To become accessible to a broader range of users in a translational setting, metabolomics software needs to provide intuitive and transparent control over all processing steps, without limiting more sophisticated uses. This need has been addressed by a batch processing interface, suitable to handle larger series of spectra with standard processing parameters, with an option to create user editable scripts allowing more sophisticated changes and providing access to algorithms from other packages.
Two-dimensional NMR spectra
The fundamental requirements for spectral processing of two-dimensional (2D) NMR spectra, such as J-resolved or HSQC spectra, are similar to those for 1D-NMR spectra. Owing to the reduced congestion in 2D spectra and the smaller number of data points, algorithms such as baseline correction are easier to implement. 2D spectra also present additional opportunities, especially for the assignment of metabolites depending on user driven decisions for ambiguous signals. This requires a spectral library, ideally one that has been recorded for the same field strength and sample conditions (e.g. solvent composition, buffer, sample pH and temperature). MetaboLab implements an easy mechanism to add spectral data for metabolites taken from databases.

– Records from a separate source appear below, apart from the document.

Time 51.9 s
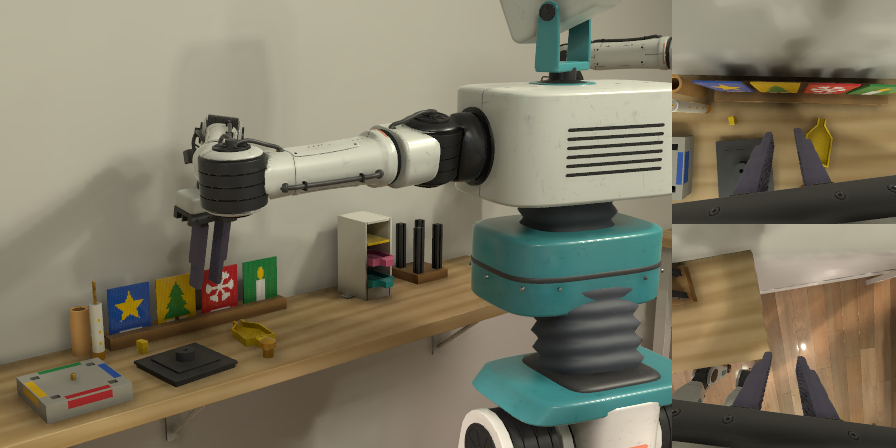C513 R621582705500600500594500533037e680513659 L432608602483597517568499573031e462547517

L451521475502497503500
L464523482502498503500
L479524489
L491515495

Assignment decisions will often depend on the size of signal intensities in relation to other signals of the same metabolite, facilitated by the display of intensity values for picked peaks within regions of interests for the resonances of the metabolite of interest. MetaboLab also includes a simple mechanism to transfer peak lists between spectra and automatically adjusts small shifts of signals arising from pH variations.
Results and Discussion
MetaboLab is based on the previously developed NMRLab software , which is a general purpose software tool for multidimensional NMR data processing similar to other freely available software [4–6]. MetaboLab aims to facilitate post-processing steps necessary to prepare NMR spectra for statistical analysis similar to the script based software ProMetab . The major objectives for the MetaboLab software design were,
to create a simple and transparent software interface providing access to state-of-the-art algorithms,
to provide automated or graphically facilitated algorithms, e.g. for phase correction, spectral referencing, glog transform optimisation, baseline correction of series of spectra,
to create a graphical batch processing interface,
to enable data output for statistical packages such as PLS Toolbox (Eigenvector Research Inc.),
to enable semi-automated assignment of 2D-HSQC spectra,
to provide tools capable of generating peak lists and intensities for series of spectra.

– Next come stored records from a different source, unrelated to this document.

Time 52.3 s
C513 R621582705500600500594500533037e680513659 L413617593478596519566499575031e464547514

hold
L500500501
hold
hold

One-dimensional NMR spectra processing and batch processing
MetaboLab includes the processing of the original spectrometer data (implemented for Bruker and Varian/Agilent data and parameter files), followed by common processing steps. The free induction decay (FID) is Fourier transformed, phase corrected and referenced, a robust automated algorithm is included for phase correction, which has worked well for most spectra acquired with the Bruker 'baseopt' acquisition parameter. Automated referencing to chemical shift standards such as TMS, TMSP or DSS is available. If no chemical shift standard has been added referencing is performed on the assumption that the transmitter offset has been set to the water frequency .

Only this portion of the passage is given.